Love HeartWood’s Journal

Trading Fair – How and Why It Makes Sense for Love HeartWood

by | Feb 25, 2019 | journal, sustainability | 0 comments

It’s Fairtrade Fortnight at the moment so I’d like to share with you how and why Love HeartWood trades fairly.

I often use the word ethical to describe my business and what that boils down to for me is being fair. I need to source a lot of things from wood and finishes all the way through to gift bags, strings and labels. My suppliers fit with my values: natural, ethical and honest. Their products are not the cheapest but I know my purchase is having a positive impact. I believe my customers also share these values and are prepared to pay that little bit more for a far more superior, fairly made product.

I’d like to share a few of my choices with you to show you what I mean.

The Acorn Jewellery Collection

When I was looking for a cord to create my Wooden Acorn Pendant I could have gone with a cheap leather cord from China. That would have meant I didn’t know what conditions it was made under and how much the workers were paid. Instead I chose to support Ines Jewelry Finding, a small business much like my own based in Santarem, Portugal. Their cork is sustainable, handmade, vegan and top quality. The air miles are also a lot lower than from China.

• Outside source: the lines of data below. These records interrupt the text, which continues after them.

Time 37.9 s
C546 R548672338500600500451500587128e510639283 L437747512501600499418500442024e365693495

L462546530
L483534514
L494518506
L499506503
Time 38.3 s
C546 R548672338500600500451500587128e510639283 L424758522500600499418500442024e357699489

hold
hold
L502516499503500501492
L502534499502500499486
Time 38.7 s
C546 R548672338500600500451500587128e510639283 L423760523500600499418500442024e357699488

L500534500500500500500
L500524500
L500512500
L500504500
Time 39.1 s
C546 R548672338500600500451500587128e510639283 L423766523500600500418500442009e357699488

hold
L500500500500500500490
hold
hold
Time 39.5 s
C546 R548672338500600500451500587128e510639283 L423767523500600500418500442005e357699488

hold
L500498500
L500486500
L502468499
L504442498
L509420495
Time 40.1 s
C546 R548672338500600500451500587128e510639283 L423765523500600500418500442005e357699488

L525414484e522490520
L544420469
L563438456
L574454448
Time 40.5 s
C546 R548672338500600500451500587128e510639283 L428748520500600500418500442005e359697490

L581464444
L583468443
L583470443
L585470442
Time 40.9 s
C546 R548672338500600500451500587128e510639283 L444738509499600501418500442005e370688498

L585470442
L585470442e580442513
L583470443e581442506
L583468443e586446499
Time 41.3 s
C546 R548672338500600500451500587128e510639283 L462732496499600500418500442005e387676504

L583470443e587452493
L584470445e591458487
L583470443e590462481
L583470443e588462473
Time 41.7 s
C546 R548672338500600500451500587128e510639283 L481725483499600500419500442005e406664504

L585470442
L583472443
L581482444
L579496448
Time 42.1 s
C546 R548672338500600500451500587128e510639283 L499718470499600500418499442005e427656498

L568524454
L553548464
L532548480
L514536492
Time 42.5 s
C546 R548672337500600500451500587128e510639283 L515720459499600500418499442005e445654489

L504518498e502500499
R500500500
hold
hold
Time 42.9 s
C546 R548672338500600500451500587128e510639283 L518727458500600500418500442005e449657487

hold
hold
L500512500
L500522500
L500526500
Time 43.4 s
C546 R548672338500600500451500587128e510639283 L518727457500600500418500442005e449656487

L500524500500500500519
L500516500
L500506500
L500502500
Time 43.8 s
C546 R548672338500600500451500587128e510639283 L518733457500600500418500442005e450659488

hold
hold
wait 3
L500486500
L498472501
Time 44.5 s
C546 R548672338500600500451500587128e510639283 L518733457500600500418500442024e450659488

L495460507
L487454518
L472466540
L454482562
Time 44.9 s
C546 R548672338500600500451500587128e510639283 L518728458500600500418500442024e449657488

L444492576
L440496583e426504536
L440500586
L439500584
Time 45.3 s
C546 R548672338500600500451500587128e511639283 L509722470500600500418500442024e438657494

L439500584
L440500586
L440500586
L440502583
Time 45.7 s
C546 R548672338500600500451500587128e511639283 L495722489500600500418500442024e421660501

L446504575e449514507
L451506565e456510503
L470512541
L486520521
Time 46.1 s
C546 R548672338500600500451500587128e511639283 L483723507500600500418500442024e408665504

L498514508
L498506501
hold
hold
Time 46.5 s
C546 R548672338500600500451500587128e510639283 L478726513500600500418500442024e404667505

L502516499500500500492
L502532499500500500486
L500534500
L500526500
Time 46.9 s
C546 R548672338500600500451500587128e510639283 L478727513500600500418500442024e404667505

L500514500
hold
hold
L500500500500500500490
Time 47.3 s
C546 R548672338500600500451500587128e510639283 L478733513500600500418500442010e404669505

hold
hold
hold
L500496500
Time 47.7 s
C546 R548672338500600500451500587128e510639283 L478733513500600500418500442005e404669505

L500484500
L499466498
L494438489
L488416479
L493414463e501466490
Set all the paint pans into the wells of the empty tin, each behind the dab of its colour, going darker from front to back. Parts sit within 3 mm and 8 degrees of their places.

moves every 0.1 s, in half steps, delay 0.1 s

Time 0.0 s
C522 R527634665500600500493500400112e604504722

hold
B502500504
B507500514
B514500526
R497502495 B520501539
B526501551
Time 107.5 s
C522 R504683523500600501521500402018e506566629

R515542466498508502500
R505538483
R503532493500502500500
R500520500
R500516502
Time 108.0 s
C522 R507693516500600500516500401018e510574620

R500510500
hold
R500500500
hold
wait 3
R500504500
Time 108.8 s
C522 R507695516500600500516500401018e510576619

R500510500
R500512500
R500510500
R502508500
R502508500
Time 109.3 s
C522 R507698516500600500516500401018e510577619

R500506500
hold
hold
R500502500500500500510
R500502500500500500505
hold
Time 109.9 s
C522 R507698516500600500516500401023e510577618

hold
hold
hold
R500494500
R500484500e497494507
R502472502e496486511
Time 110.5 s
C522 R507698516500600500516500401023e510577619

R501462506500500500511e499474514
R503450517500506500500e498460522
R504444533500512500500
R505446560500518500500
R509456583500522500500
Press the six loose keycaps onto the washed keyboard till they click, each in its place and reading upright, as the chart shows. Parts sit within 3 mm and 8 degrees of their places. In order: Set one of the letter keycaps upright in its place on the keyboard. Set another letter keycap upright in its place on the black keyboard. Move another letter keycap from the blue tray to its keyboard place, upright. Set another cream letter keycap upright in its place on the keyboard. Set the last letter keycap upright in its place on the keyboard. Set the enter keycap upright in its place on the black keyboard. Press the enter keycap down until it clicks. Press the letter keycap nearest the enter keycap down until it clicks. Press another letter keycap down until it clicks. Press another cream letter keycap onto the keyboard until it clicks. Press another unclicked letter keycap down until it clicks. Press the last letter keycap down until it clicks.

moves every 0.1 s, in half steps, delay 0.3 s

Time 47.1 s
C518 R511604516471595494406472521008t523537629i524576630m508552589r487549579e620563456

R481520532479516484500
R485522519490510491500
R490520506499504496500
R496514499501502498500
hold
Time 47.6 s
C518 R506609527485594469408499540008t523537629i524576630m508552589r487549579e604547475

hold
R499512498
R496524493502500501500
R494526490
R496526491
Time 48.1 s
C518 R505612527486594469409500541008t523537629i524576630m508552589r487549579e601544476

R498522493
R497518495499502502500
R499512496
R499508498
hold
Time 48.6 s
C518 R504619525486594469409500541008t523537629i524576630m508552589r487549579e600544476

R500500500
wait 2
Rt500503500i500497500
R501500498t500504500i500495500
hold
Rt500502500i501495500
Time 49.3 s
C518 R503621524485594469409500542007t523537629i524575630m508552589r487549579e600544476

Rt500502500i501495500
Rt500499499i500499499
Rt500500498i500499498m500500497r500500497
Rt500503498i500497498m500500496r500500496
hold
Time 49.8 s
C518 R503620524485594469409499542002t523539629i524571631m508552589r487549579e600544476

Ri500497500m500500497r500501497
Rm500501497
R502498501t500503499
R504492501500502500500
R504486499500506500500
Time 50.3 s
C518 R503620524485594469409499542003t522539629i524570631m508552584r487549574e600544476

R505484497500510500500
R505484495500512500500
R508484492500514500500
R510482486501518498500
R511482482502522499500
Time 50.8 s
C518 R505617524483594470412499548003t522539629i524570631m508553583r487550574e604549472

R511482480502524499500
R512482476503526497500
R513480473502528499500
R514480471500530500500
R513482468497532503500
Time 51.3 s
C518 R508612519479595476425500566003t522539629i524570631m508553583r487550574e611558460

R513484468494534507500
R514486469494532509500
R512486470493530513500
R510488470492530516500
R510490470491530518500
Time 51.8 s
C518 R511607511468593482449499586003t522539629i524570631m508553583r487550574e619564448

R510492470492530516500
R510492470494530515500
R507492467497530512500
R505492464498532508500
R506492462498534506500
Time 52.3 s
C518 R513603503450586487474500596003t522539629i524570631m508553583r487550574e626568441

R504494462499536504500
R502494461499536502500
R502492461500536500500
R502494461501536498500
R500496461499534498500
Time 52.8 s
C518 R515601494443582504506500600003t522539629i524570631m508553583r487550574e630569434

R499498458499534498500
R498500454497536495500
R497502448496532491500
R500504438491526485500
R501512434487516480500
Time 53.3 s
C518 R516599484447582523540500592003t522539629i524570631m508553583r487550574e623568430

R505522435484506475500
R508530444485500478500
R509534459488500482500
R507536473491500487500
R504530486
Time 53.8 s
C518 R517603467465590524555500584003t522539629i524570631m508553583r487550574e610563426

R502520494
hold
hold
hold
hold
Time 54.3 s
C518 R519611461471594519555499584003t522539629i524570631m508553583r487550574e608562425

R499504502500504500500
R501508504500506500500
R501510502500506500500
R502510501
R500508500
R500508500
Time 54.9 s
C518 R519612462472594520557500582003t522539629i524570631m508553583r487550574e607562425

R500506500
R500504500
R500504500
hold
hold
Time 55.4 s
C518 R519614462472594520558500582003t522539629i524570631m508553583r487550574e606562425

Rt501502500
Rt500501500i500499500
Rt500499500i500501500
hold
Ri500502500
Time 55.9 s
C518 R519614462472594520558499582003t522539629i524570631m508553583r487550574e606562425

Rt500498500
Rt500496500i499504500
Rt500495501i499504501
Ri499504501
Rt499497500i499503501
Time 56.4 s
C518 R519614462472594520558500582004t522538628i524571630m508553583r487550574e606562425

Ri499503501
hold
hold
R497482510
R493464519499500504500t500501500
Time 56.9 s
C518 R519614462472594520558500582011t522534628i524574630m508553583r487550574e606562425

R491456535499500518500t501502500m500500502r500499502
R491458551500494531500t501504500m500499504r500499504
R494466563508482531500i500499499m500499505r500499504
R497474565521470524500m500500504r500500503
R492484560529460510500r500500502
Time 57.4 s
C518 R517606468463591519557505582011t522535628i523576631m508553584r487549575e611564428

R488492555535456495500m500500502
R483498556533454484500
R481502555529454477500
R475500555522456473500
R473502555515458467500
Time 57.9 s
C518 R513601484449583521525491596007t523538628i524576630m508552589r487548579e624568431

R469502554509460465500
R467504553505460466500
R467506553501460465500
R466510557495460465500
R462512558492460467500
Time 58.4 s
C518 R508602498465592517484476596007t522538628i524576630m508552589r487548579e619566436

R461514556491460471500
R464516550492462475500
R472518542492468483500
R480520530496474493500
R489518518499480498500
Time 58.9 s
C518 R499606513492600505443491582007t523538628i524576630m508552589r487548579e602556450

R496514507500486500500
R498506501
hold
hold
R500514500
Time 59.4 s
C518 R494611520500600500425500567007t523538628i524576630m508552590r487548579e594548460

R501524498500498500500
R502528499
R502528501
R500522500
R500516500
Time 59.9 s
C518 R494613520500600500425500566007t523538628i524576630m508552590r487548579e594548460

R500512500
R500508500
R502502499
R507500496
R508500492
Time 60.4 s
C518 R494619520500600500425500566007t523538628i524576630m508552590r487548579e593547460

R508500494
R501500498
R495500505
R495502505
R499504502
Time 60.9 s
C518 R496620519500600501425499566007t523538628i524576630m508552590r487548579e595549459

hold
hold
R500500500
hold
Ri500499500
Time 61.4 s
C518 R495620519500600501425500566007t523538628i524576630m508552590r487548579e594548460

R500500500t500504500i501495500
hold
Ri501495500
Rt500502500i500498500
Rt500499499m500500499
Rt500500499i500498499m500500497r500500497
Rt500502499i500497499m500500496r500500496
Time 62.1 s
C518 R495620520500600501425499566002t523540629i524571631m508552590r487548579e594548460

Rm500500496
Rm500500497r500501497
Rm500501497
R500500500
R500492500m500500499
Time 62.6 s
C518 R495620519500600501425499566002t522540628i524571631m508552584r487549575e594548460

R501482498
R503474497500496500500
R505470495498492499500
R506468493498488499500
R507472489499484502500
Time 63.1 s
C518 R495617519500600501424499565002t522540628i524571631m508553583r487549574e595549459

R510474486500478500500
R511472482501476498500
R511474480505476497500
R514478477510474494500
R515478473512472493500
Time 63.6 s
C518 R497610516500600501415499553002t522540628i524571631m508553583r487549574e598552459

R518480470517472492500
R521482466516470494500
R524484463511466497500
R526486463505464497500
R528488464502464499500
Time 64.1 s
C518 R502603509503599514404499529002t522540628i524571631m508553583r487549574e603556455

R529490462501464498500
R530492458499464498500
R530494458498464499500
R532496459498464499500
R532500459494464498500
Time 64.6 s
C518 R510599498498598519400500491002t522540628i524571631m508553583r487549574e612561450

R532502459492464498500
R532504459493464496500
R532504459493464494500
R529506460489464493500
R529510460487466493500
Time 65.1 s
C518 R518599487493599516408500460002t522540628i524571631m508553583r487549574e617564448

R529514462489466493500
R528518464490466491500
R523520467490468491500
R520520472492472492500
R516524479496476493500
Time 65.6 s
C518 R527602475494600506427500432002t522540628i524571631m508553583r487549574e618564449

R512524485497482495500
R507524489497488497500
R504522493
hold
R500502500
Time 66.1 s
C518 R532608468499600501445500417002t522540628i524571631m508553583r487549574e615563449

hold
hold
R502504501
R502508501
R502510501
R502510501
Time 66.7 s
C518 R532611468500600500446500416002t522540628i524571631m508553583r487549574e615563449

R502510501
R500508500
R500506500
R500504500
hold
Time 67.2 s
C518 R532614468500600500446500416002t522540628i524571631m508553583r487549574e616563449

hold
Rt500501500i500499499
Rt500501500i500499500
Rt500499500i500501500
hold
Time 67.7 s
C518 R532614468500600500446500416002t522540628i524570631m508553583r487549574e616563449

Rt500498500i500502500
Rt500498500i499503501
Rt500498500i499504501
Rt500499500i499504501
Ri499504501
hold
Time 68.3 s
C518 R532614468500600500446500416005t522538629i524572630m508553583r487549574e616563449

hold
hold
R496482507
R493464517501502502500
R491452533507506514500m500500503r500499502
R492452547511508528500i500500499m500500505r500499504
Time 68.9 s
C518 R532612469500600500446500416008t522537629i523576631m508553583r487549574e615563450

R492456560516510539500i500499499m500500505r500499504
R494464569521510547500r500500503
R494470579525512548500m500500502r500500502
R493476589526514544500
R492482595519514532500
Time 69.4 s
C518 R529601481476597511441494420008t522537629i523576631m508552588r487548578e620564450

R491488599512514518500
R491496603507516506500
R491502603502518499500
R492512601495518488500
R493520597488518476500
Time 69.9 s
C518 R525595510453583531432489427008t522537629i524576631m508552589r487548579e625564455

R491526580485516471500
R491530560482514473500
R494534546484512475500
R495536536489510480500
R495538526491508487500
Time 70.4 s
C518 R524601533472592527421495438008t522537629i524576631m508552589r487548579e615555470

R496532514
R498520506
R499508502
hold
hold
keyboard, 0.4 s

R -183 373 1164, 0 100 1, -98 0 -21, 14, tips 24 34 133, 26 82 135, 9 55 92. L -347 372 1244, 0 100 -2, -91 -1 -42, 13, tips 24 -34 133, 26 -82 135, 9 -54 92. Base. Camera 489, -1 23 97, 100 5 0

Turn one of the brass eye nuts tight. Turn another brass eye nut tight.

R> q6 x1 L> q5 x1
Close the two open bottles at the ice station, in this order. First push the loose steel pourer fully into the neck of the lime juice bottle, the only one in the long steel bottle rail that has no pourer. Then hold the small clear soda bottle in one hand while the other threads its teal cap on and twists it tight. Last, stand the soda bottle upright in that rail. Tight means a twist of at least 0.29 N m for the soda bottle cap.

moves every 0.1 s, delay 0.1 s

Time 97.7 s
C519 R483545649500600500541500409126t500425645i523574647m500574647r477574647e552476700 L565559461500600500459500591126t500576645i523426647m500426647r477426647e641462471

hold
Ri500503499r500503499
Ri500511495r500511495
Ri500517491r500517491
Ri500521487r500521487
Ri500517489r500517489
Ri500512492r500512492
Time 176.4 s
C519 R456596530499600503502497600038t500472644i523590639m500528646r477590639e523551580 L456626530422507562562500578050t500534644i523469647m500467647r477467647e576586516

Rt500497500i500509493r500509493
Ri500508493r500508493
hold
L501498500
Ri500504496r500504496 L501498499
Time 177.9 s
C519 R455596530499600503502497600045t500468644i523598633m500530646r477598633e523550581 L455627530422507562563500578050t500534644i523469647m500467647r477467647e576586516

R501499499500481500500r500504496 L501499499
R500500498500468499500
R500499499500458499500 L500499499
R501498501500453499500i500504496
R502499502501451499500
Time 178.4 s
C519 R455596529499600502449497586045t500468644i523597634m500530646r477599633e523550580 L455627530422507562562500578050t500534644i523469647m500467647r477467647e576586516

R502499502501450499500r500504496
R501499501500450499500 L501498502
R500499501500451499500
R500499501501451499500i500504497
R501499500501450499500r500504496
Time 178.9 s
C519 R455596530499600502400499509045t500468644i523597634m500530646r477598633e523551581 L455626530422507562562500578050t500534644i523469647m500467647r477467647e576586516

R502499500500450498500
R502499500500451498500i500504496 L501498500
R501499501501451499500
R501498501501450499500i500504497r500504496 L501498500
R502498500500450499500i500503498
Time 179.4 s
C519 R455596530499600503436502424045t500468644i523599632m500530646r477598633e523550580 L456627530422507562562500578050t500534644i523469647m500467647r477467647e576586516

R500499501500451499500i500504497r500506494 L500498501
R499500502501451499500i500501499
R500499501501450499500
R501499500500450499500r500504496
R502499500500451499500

The Blue Sky Toy Collection

During my research on wooden toys I noted they’re coated with bright, cheerful paints. One of the constituent parts of a paint is the binder. The binder imparts properties such as gloss, durability, flexibility, and toughness. Most binders are synthetic resins such as acrylics, vinyl-acrylics, vinyl acetate/ethylene (VAE), polyurethanes, polyesters, melamine resins, epoxy, silanes or siloxanes. In other words paint is plastic. I wasn’t happy about coating my beautiful natural toys in plastic so I had to look for an alternative. I eventually chose Lakeland Paints. Their website proudly states:
“After 6 years of product development, Ian West and John Ashworth created the world’s first complete range of odourless, solvent free, non-toxic decorative paints.
Launched in 1989, to this day we stay true to our promise. All of our organic paints and varnishes are hand crafted and colour matched at our factory in the Lune Valley, North Lancashire.”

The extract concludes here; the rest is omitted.